Deborah Jack
Deborah Jack
Jack uses video/sound installations, photography, painting and text work to explore trans-cultural existence, colonialism and mythology through memory. She has shown in solo and group shows worldwide.
Her works often explore scale, whether monumental as in SHORE or miniature such as her Bounty series from Bonaire salt mountains.
Early Life and Education
Deborah (or Debora in some versions of the bible) was an ancient biblical prophetess who led Israel’s forces to victory against Canaanite enemies during the 12th century B.C. She is revered as one of their champions.
Jack is an internationally acclaimed visual artist whose works explore trans-cultural existence, memory and its effects through rememory. Her video/sound installation, photography, painting and text works use multiple strategies to investigate how culture intersects with ecology in today’s globalized environment.
Love, Ruby Lavender was a New York Times bestseller and an American Library Association Notable Book; Ezra Jack Keats Books for Reading and Sharing selection; Bank Street Fiction Award recipient. Additionally, both Each Little Bird That Sings and Freedom Summer were nominated for National Book Awards and featured as Library Sense 76 selections.
Professional Career
Deborah Jack is both an artist and poet whose work explores how personal history connects to landscape and natural phenomena. Her artwork has been featured in solo and group exhibitions across Europe and the Caribbean; two poetry collections of hers titled Rainy Season and Skin have also been released and have been included in literary journals like Calabash and Caribbean Writer.
Jack uses her island home’s seascape and landscape as both subject matter and medium in her practice, employing video/sound installation, photography, painting and text as tools to mine intersections between colonial histories, cultural memory, ecology and climate change. Her work subtly disrupts tropical fantasies by playing with scale.
Achievement and Honors
Deborah Jack has won multiple awards as a visual artist. She has participated in multiple literary festivals including Utan Kayu Literary Bienale and Global Poetry Festival; as well as giving readings and teaching writing workshops worldwide.
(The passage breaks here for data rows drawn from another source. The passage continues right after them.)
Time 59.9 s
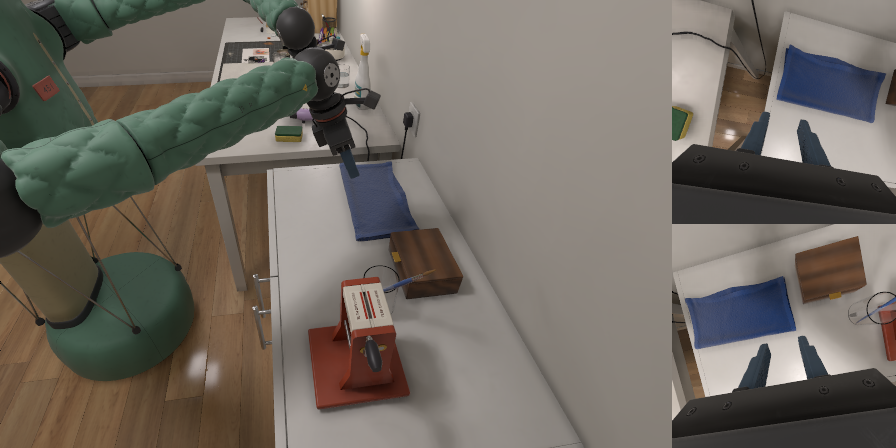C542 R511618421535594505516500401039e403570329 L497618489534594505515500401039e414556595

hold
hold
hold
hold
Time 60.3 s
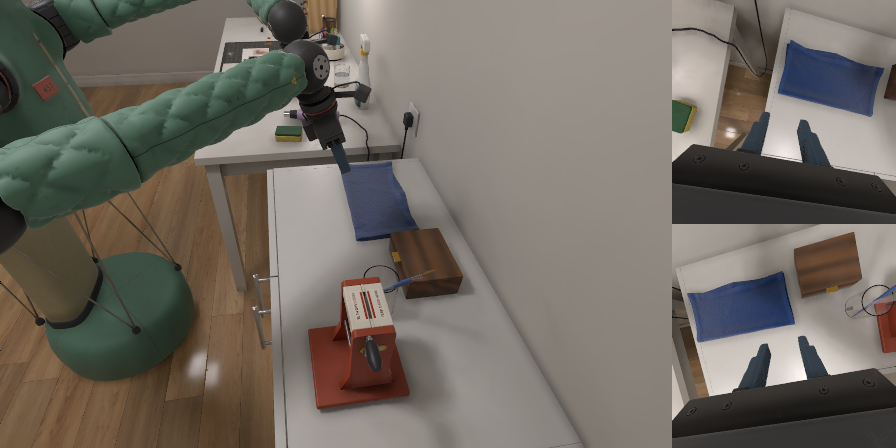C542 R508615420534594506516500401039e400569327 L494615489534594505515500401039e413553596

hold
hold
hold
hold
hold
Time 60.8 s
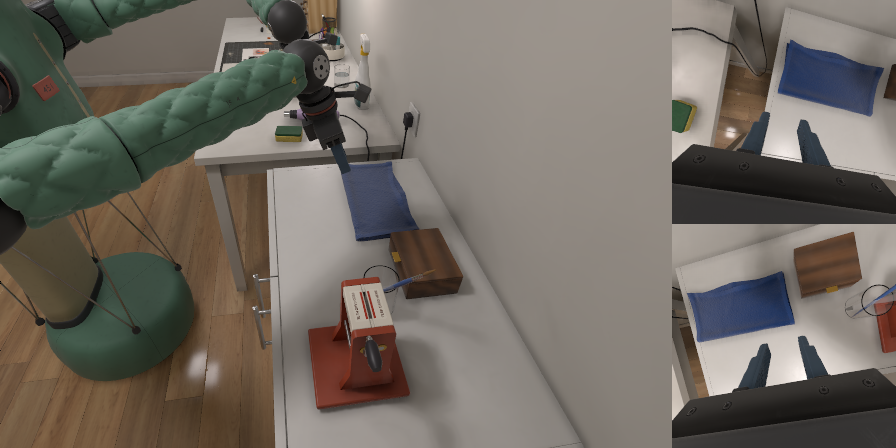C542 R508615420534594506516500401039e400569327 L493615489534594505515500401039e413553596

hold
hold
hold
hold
She is also a published poet, having produced two collections of poetry. Her works have appeared in publications like The Caribbean Writer and Calabash.
Her artwork explores the turbulent history of her homeland and the effects of colonialism on culture, tradition, and family. Recurring themes include sea life in relation to black people as well as lens-based media to illustrate these wider concerns. Furthermore, she believes that landscape itself holds many Black histories which often go unexamined in archives.
Personal Life
Deborah Jack is a visual artist and poet specializing in video/sound installation, photography, painting and text. Her work examines trans-cultural existence, memory and the effects of colonialism on family, culture and tradition; using various strategies she exploits the intersections among histories, cultural memory, ecology and climate change as she navigates a global present.
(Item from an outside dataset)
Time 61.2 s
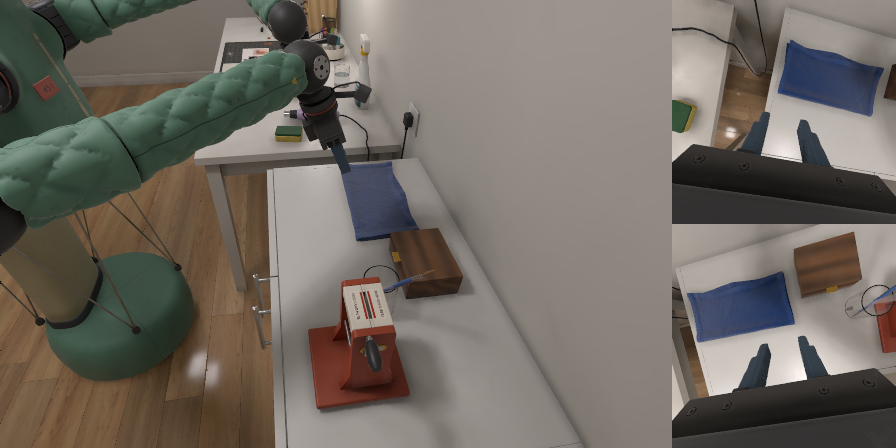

As a multidisciplinary artist, she explores natural spaces as sites of cultural memory and knowledge to tell tales of past and present, loss and trauma, healing and transformation. As a Black femme writer/poet with two poetry collections under her belt – exploring Black femme literary traditions as well as strategies of survival; receiving several grants and awards including a Lightwork residency residency award – and her works having been shown internationally,
Net Worth
Deborah is a multi-disciplinary artist working across video/sound installation, photography, painting and text. In addition to these practices, Deborah also serves as a college instructor and has published two poetry collections; performing them across the Caribbean, United States and Indonesia.
She boasts an estimated net worth of $5 Million and invests in various ventures. A regular participant on TV show Dragons’ Den, she has invested in 33 businesses.
Eugene Levy and Sarah have two children together: Daniel co-created Schitt’s Creek which earned numerous award nominations and several wins; Eugene himself has an estimated net worth of $20 Million while her assets minus debts equal her net worth.